The Vahishtoishti Gatha is the last of the five Gathas, the most important texts of Zoroastrianism. It is named after the first word of the first verse. With just 9 stanzas and 36 verses it is the shortest poem in the collection.[1]

The name of the Vahishtoishti Gatha, also rendered as Gatha Vahishtoishti,[2] Gāθā vahištōištiš[3] or Vahištōišti Gāθā ,[1] is drawn from the first words of the poem vahishtâ îshtish. The menaing of these words translate as best wish, but there is no particular connection to its content.

Among the Gathic hymns, the Vahishtoishti Gatha is the shortest overall and the least well preserved.[4] It only covers a single chapter of the Yasna, called haiti or ha.[5] Since the Gathas are edited as part of the wider Yasna, their chapters and stanzas are, therefore, referenced using the notation of the Yasna.[6] Within this system, the Vahishtoishti Gatha covers ha 53 of the Yasna.[7]

Structure

The Vahishtoishti Gatha consists of a single ha (chapter) with nine stanzas. Each stanza consists of four verses leading to 36 verses in total. The meter varies within each stanza. The first two verses of a stanza consist of 12 syllables with a caesura after the first seven, whereas the remaining two verses consist of 21 syllables with two ceasuras after seven syllables each.[8]

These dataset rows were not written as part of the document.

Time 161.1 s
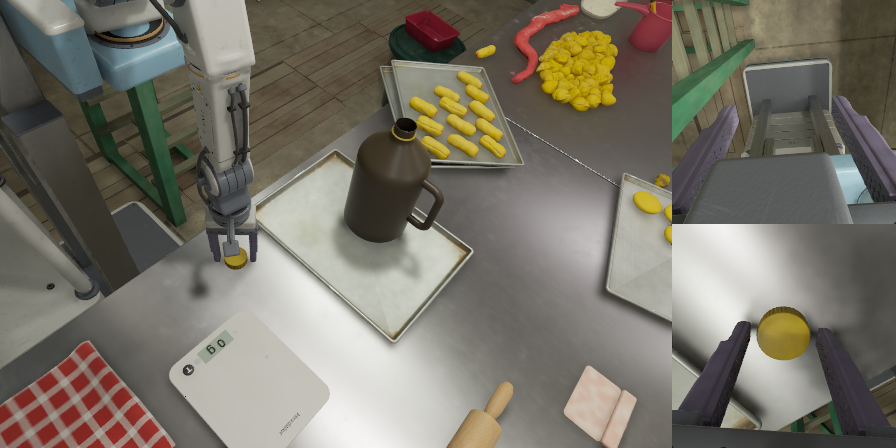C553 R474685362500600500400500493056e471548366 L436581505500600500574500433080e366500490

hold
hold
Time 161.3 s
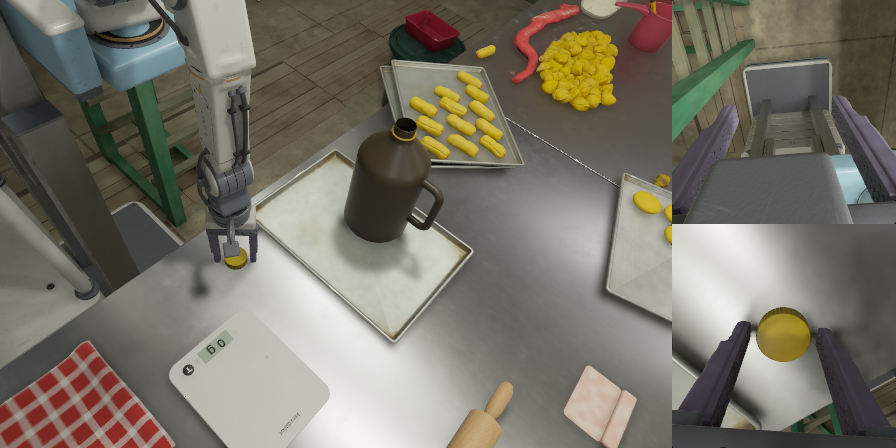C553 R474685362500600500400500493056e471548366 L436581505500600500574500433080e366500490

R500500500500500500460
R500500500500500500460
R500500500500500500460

The first stanza of the Vahishtoishti Gatha reads as follows:


Transliteration
vahishtâ îshtish srâvî // zarathushtrahê
dà spitâmahyâ ýezî hôi // dât âyaptâ
ashât hacâ ahurô // mazdå ýavôi vîspâi â // hvanghevîm
ýaêcâ hôi daben sasheñcâ // daênayå vanghuyå // uxdhâ shyaothanâcâ

Meter:
x x x x ᴗ ᴗ x // x x x x x
x x x x ᴗ ᴗ x // x x x x x
x x x x ᴗ ᴗ x // x x x x ᴗ ᴗ x // x x x x x
x x x x ᴗ ᴗ x // x x x x ᴗ ᴗ x // x x x x x

Translation:
The best quest of Spitama Zarathustra
has has found a hearing
since Mazda Ahura, in accordance with truth, has granted the boons of good existence for all times
to him as well as to those who practice and master the utterances and actions of his good religion.

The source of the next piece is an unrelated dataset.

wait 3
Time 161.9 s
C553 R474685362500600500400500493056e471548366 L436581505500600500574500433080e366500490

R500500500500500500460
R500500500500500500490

Yasna 51.1 (translated by Humbach and Ichaporia)[9]

Like all the Gathic meters, the meter of the Vahishtoishti Gathahas been analyzed in comparison with the Vedic metre found in the Vedas. It shares the eleven-syllable verse count as well as the caesura after the fourth syllable. On the other hand, the Gathic verses lack any qualitative structure, i.e., there is no recognicable pattern of stressed vs. unstressed syllables.[10]